Глаза бегали, рот дергался, будто бы и вовсе кто‑то решил поиграться с объединением электричества и живой плоти.
– Ты нас слышишь, понимаешь вообще, что происходит?
– Я Лилит, а это Нил, – очень аккуратно обратилась она, словно к ребенку.
Нил подошел ближе, на его руках были медицинские перчатки, одежда в свежей крови. Он аккуратно посветил фонариком в один глаз, потом в другой, взглянул на показатели пульса и прочего.
– Все в порядке, просто долго приходит в себя, – уверенно высказавшись, Нил отошел на шаг назад и заговорил очень четким и решительным тоном:
– Я вижу, что ты приходишь в себя. – Растерянный взгляд сфокусировался на Ниле, чье лицо источало звериный гнев, что очень естественно подходило ко всей той крови на его одежде. – Напомню, ты нанес Холду три ранения в живот. Без причины, ты совершил покушение на убийство своего непосредственного начальника. Зачем ты это сделал?

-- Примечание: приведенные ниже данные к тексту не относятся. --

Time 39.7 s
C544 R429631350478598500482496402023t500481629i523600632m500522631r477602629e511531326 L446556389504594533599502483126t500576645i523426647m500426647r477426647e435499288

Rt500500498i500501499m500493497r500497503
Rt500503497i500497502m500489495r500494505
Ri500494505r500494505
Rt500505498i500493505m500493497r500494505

Тишина была напряженной. Лилит скрывала все эмоции, так что первенство сурового лидерства взял Нил. И уж поверьте, если когда‑то Нил и пытался отдалиться от всего связанного с отцом, то здесь и сейчас он был почти что его копией, чувствуя себя сорвавшимся с цепи бешеным псом. Со стороны любой будет отрицать сходство этого человека с тем, кем он был меньше суток назад.

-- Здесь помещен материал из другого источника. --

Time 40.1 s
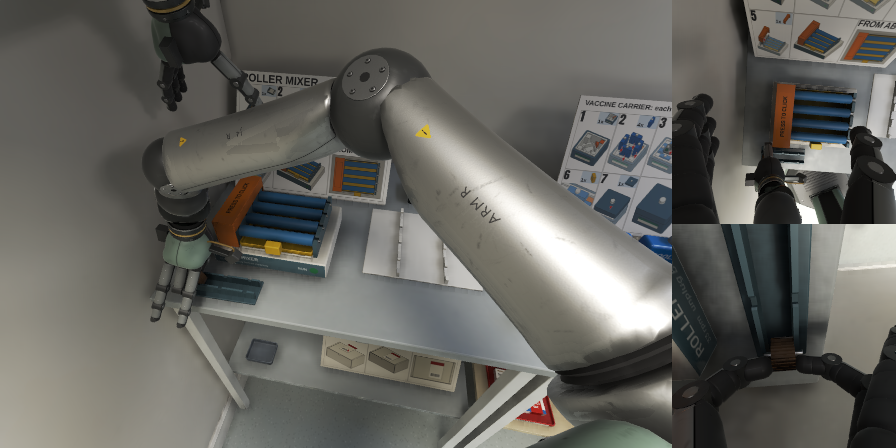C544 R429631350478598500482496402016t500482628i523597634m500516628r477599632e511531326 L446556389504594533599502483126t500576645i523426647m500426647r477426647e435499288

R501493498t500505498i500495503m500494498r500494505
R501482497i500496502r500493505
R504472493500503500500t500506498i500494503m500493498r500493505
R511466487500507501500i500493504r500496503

– Алекс! – Тот отреагировал на имя. – Мы прибегнули к очень радикальным и незаконным мерам в борьбе с твоим упрямым молчанием.

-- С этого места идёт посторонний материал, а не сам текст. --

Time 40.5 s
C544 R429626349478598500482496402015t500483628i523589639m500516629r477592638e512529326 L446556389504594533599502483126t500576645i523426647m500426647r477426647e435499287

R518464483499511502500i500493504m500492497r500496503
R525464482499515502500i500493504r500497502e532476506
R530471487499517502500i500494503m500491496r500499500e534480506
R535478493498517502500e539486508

– Что вы со мной сделали? – пробормотал он, ошарашенный, потерянный, как ребенок в страшном лесу, глаза бегали, и лицо кривилось в ужасе.
– Подключили к операционной системе. Шлем у тебя на голове пускает импульсы в мозг, заставляя испытывать лучшие чувства в лучшем месте, которое ты сам себе придумал. Пришлось еще к спинному мозгу подключиться. Но подробности тебе не нужны.
– Вы… как вы это… Сколько прошло времени?
– Отличный вопрос. Не больше трех часов с твоей попытки совершить убийство.
Глаза Алекса выдали болезненную помесь шока и жалости, он почти заплакал.
– Тебе казалось, что все длится прекрасную вечность.
– Вы чертовы психи! Больные, как и… Холд! Я ничего вам не скажу…
Но тут кошмар кончился, и он проснулся у себя в кровати, скорее выгоняя весь мрак от неприятного сна. Рядом была жена, вот‑вот прибежит дочь, желая поскорее поиграть с папой. Ему даже не верится, что тот кошмар мог существовать в его жизни, где все так прекрасно. Счастливые дни сменяются один за другим, а календарь теряет свою значимость. Ему нравится все, даже работа проходит шустро и ярко, а любой вечер равен идеальному утру с семьей. Алекс скорее чувствует, чем видит, как его дочь растет, познавая мир и делясь впечатлениями со всеми. Вот наступает Новый год, они рассматривают фотографии за прошедшие двенадцать месяцев со всех памятных событий. Потом в мгновение наступает уже весна. Листва расцветает, а утекающее время лишь радует своей скоротечностью благодаря единому состоянию счастья. Красота ощущается в каждом движении, а эйфория полностью стирает путь к старому миру. Когда нет ничего плохого, то разве можно о чем‑то жалеть? И вот в очередной раз он ложится спать, слушая, как дочь разучивает скрипку. Все идет прекрасно – но вместо солнечного утра Алекса окутывает страшнейший кошмар.